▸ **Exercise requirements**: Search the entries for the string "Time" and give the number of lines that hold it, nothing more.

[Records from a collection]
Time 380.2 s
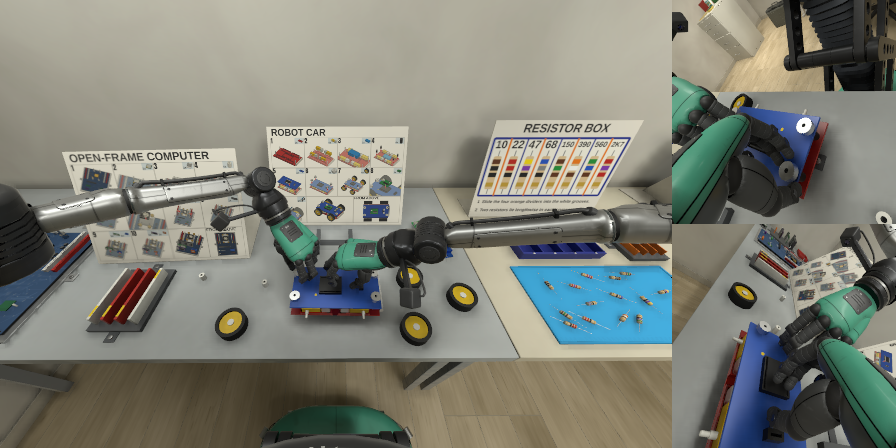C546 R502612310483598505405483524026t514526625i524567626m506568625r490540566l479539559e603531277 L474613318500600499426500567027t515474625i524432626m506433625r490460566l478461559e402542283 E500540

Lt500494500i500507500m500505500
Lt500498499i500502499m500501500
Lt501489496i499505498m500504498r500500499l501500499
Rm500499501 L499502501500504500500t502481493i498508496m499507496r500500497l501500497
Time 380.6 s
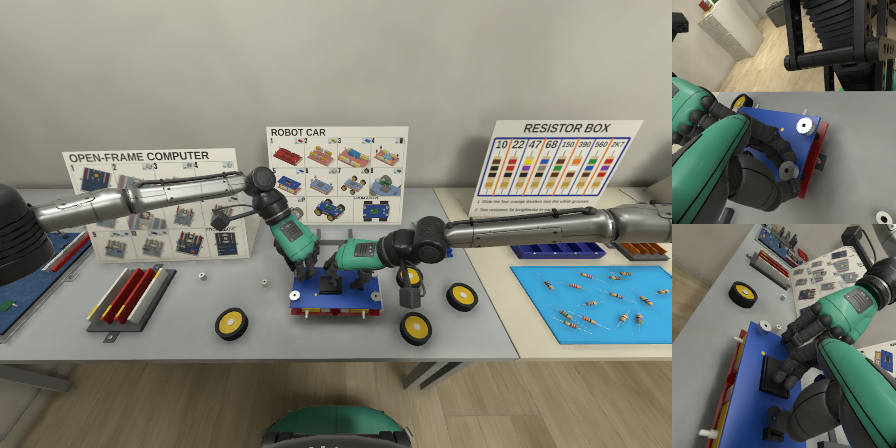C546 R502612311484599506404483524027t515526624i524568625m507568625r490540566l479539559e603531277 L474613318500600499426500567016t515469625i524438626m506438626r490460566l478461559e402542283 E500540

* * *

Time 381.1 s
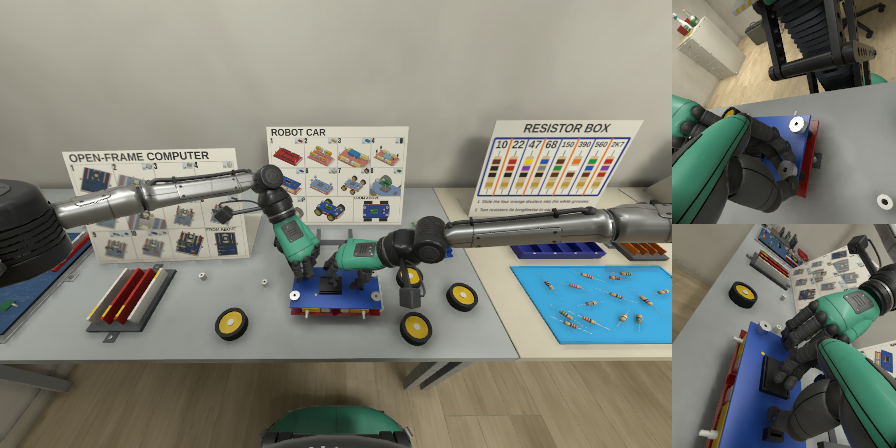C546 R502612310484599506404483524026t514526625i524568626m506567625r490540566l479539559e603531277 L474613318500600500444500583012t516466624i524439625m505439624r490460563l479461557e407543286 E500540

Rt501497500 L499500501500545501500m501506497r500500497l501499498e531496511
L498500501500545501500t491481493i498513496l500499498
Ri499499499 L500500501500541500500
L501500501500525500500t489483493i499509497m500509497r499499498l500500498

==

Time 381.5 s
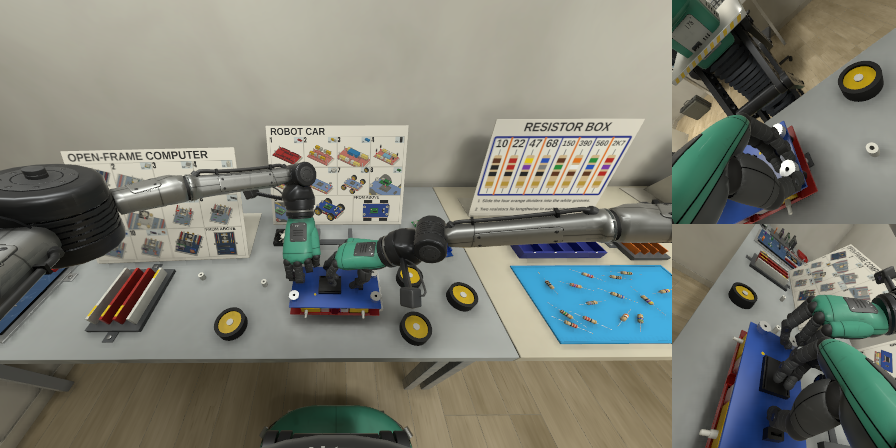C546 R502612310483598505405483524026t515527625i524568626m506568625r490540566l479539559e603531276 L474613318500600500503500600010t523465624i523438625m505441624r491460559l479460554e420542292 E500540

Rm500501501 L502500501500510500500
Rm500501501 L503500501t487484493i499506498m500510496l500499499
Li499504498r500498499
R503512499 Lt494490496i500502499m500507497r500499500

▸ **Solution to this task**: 4